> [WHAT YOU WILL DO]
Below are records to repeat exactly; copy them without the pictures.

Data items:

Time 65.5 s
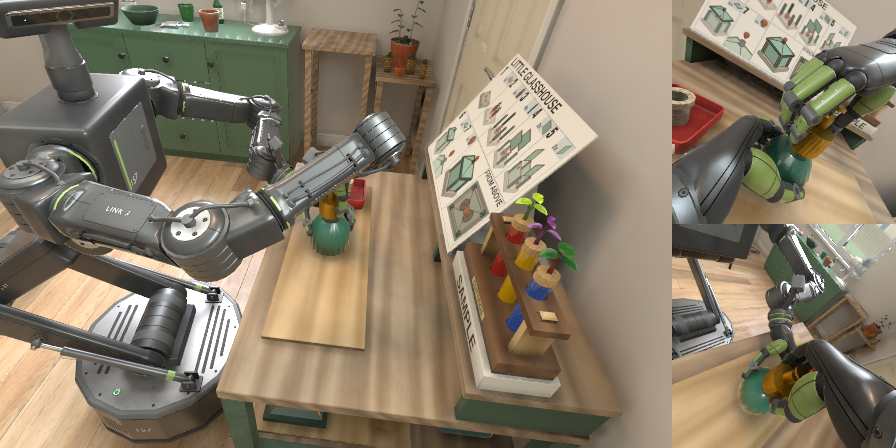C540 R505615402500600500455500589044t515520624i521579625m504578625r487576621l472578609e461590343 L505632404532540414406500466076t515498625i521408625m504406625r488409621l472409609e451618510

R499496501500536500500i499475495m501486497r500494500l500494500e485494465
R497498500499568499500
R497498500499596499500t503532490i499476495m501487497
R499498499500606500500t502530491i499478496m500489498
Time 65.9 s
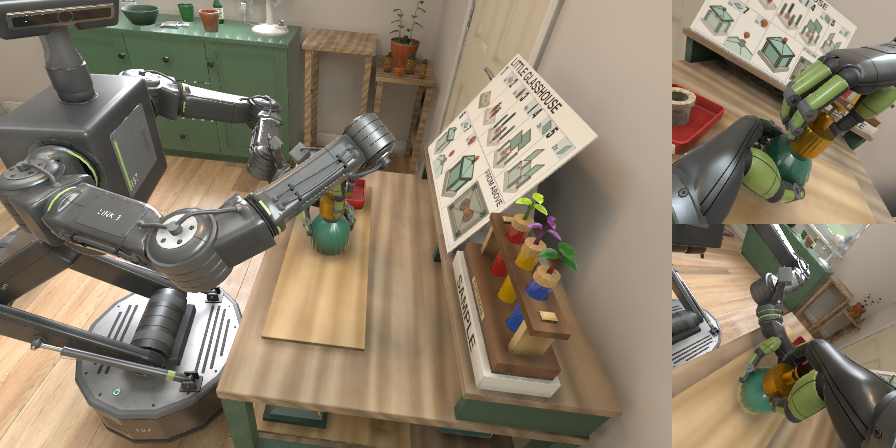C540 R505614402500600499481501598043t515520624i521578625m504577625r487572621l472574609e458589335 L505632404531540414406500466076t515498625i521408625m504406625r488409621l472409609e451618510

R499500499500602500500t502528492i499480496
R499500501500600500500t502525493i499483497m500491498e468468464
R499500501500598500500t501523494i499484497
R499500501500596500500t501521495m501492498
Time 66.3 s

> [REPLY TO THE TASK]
Time 65.5 s
C540 R505615402500600500455500589044t515520624i521579625m504578625r487576621l472578609e461590343 L505632404532540414406500466076t515498625i521408625m504406625r488409621l472409609e451618510

R499496501500536500500i499475495m501486497r500494500l500494500e485494465
R497498500499568499500
R497498500499596499500t503532490i499476495m501487497
R499498499500606500500t502530491i499478496m500489498
Time 65.9 s
C540 R505614402500600499481501598043t515520624i521578625m504577625r487572621l472574609e458589335 L505632404531540414406500466076t515498625i521408625m504406625r488409621l472409609e451618510

R499500499500602500500t502528492i499480496
R499500501500600500500t502525493i499483497m500491498e468468464
R499500501500598500500t501523494i499484497
R499500501500596500500t501521495m501492498
Time 66.3 s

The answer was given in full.